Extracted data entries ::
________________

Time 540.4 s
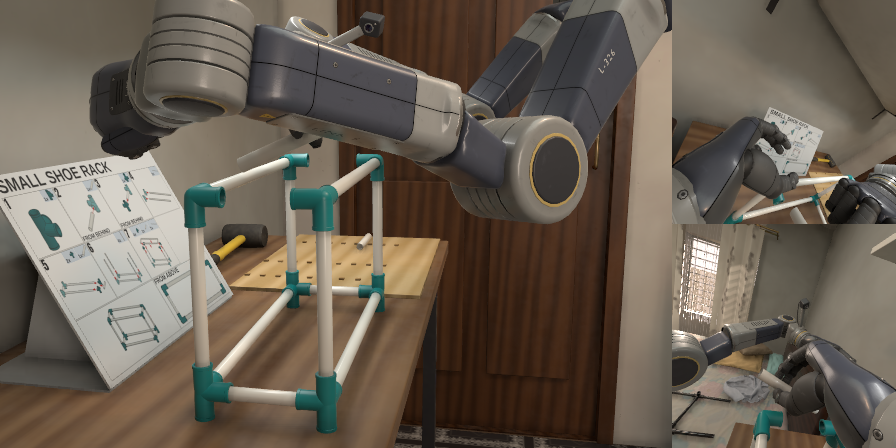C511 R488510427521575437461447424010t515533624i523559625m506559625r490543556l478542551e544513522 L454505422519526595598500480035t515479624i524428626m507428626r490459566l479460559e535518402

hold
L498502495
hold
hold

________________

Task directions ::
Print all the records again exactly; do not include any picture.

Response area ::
Time 540.4 s
C511 R488510427521575437461447424010t515533624i523559625m506559625r490543556l478542551e544513522 L454505422519526595598500480035t515479624i524428626m507428626r490459566l479460559e535518402

hold
L498502495
hold
hold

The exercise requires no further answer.